Tudo que nasce tem fim... e recomeço
Os dias mais bonitos apareciam anotados, frases curtas, palavras indicativas, algum fato, alguma emoção. Para deixar exemplos, no dia 9 de janeiro, a caderneta preta menciona faz seis meses que Zezito partiu. Já no dia 2 de fevereiro estavam belas as bandeirinhas no Largo do Chafariz de Dentro. No mesmo dia uma lufada suspendeu a barra do vestido e estive meio nua para todos. Na noite daquele dia escutar a Sofia Ramos deu-me dor. No dia 15 de março faz-me falta o pinicadinho dos pés sobre o assoalho. No 16 li no obituário que Aní vaga pelos arredores, alguém a viu adentrar à Ponte, mais perdida que eu.
Não sabemos se mentira visitou a infância de Fátima, e poderíamos ser prestimosos com ela, explicar as fantasias de criança, sua prodigalidade em aumentar pontos em histórias com muito nexo, o que pode causar confusão ao cotidiano. Por esta razão se recomenda, que tu dês ao filho uma caixa de lápis, bem cedo. Há uma chance de nascer, deste encontro com o grafite, acrescida uma pitada de amor familial, um bom comunicador. Em aquele preciso instante, diante das ladainhas sombrias de Mariano Lole, Fátima se deu conta de algo seu.
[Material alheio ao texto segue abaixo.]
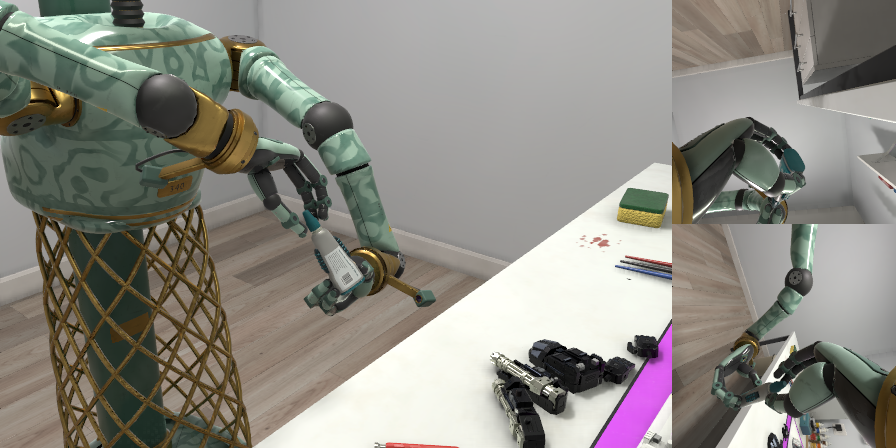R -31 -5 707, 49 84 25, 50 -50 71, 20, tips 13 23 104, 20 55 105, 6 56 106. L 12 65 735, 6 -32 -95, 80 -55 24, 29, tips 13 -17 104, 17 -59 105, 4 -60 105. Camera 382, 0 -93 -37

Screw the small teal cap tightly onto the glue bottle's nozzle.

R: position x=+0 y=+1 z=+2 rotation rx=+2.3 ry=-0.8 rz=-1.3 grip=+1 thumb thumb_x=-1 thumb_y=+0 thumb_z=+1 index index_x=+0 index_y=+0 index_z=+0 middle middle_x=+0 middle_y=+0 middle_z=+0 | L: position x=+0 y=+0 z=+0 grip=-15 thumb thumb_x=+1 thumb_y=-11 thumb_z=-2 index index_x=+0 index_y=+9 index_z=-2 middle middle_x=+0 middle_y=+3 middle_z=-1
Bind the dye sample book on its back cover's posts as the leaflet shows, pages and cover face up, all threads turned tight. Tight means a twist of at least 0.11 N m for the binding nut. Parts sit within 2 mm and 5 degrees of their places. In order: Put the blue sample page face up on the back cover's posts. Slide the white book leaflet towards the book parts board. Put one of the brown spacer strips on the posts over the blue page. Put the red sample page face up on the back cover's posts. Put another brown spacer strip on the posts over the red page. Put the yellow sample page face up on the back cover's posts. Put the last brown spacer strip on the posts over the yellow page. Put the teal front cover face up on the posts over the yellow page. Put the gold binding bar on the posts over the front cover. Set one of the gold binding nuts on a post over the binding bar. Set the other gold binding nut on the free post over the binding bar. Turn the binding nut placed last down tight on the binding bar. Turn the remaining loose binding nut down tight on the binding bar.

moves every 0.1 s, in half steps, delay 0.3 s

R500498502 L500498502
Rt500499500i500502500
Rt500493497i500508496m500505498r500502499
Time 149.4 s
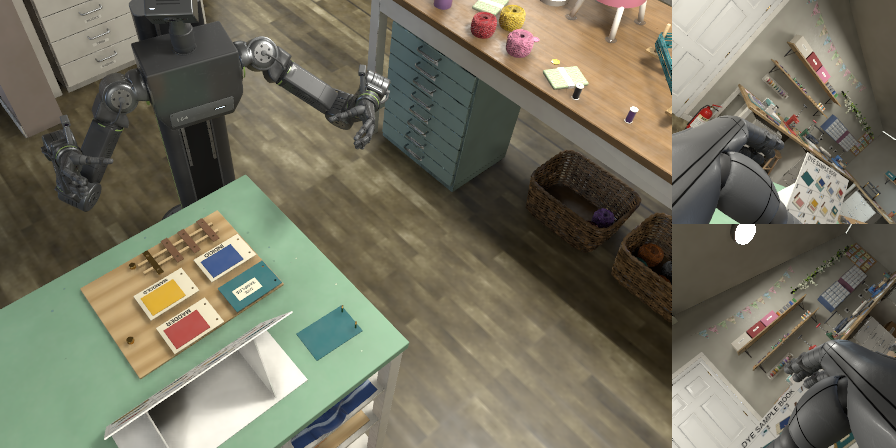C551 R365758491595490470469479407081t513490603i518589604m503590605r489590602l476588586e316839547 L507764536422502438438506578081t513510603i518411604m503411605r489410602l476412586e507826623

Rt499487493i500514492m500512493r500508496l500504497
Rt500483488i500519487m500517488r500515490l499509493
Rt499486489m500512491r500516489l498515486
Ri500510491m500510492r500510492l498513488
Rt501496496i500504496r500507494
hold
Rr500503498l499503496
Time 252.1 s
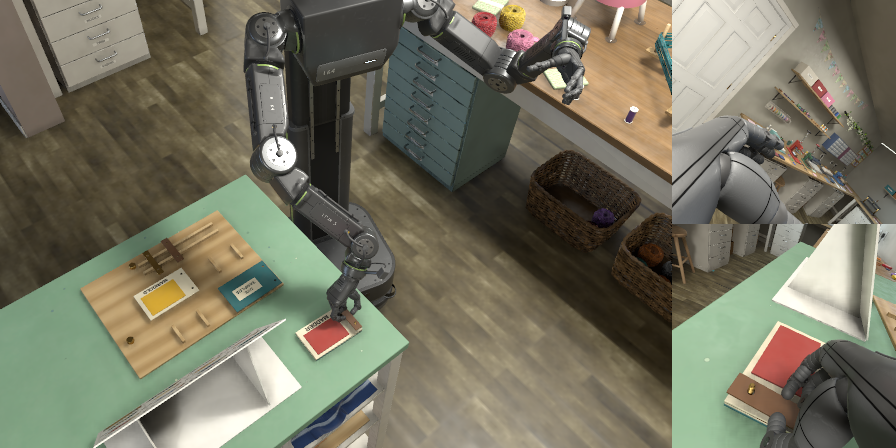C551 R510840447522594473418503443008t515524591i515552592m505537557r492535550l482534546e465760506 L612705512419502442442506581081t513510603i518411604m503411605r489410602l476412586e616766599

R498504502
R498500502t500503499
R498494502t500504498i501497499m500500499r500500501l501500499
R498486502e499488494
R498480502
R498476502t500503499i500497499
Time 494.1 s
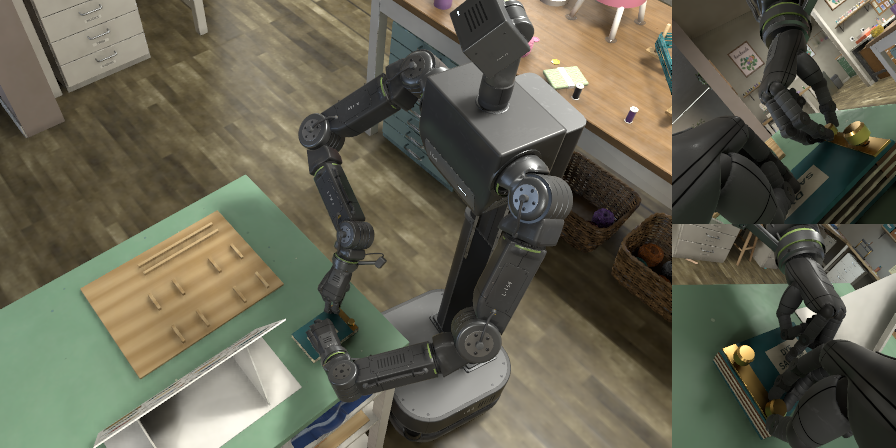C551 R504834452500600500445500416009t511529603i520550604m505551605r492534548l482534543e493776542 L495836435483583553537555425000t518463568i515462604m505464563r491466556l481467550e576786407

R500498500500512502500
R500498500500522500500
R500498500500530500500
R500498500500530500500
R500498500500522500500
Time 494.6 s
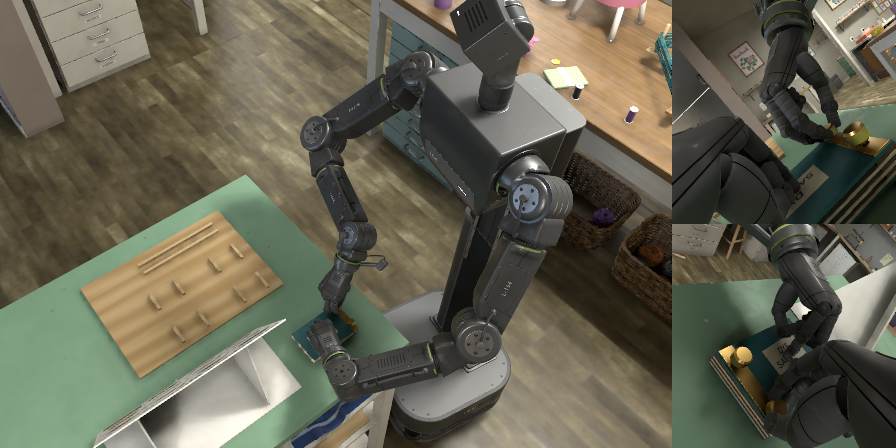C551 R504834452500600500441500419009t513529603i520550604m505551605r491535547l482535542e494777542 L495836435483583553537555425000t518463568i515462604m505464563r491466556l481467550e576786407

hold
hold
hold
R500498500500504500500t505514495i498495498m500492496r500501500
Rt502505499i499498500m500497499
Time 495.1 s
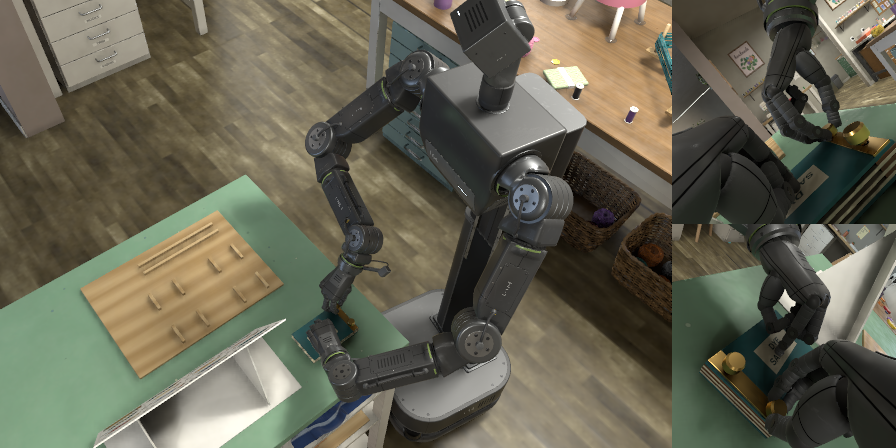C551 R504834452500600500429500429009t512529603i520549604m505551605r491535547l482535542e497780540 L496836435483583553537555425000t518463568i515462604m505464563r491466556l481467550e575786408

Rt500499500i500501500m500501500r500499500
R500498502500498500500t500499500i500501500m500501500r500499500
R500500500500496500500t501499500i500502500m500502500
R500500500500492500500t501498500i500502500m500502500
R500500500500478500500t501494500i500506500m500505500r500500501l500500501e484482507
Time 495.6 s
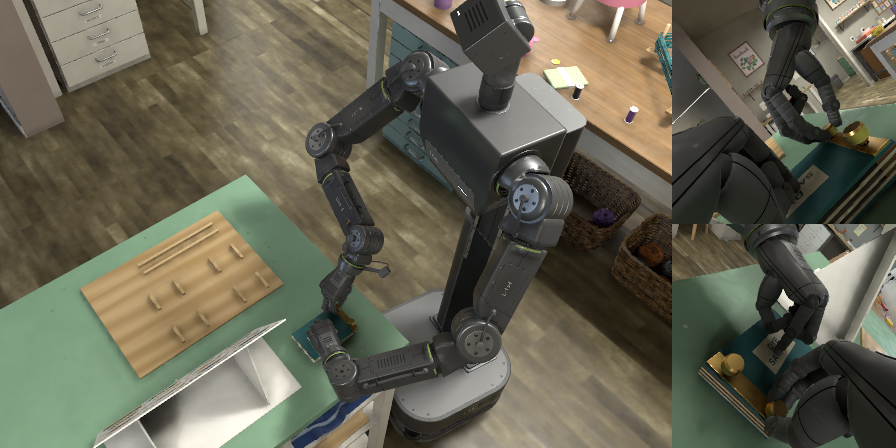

Mariinha Donis, ex acompanhante para homens com alguma graduação, deu a Cristino Santana a informação de que ele precisava e também seu cartão de visitas, amarelo maré. O homem, saído de um auto com chofer, conduzia uma senhora magérrima, um tanto maltrapilha e transtornada. A dama fora encontrada a perambular, a meio da Ponte 25 de Abril. Chorava e pedia por uma Carmén. O chofer, acostumado a casos de ideação suicida e outras mazelas de trânsito, inclusive o transporte de gente morta, se opusera a parar, inda mais em uma ponte. Sem perder a elegância, Cristino só disse e se fora a tua mãe, a voz suave e hipnótica, que não permitiu réplica. Bastou, para um resgate relâmpago, quase um rapto. A mulher debateu-se por algum tempo. Rendida pelo cansaço, frio, fome e medo, pode então balbuciar, vivia em Alfama do Mar, perto de uma casa que fabricava travesseiros açucarados. Depois de repetir Carmén várias vezes, foi vencida pelo sono. O chofer, ainda amolado com a situação, terminou por apiedar-se. Entendeu que seu cliente identificara na senhora uma avó, a mãe, uma parenta. Seguiu então em direção ao Largo do Chafariz de Dentro ou qualquer lugar, no perímetro, onde fosse permitido acostar o auto. Era temporada de turistas aos borbotões.
Cristino teve alguma dificuldade para despertar a senhora, já nas proximidades do Museu do Fado. Aní assustou-se, mantinha-se atônita. Ainda mais insinuante, o homem terno propôs a ela caminharem devagar, até onde estava Carmén. Antes, quem sabe, um prato de sardinhas e batatas, uma ginjinha. Tocada nas fibras mais profundas, Aní foi saindo do autocarro com certo desprendimento, ir com um homem bem apessoado fez-lhe bem. Além da gorjeta, Cristino deixou um pouco mais de euros, para que o chofer higienizasse o interior do veículo e não tivesse prejuízos com a futura clientela. Vencidos muitos lances de escada, foi Mariinha quem abreviou a aflição de Anunciación. Apontou, galanteadora, a Pão Nosso d’Alfama de onde, naquele exato momento, Fátima saia a braço com Helena achada de Troia.
Como aumentar em um só ponto os Contos de Malhas e Mourarias? Se havia tanto encontro e desencontro para ajustar? Mesmo que o cenário mude, vá dar ao interior de um país filho do progresso, ainda se poderá saber do desenvolvimento destes informes pueris, lembranças de caderneta preta. Dos gatos de Fátima, ainda não se tem notícias. Entrou por uma porta, saiu por outra, D. Anfonso X e sua corte poético-musical que nos conte outra.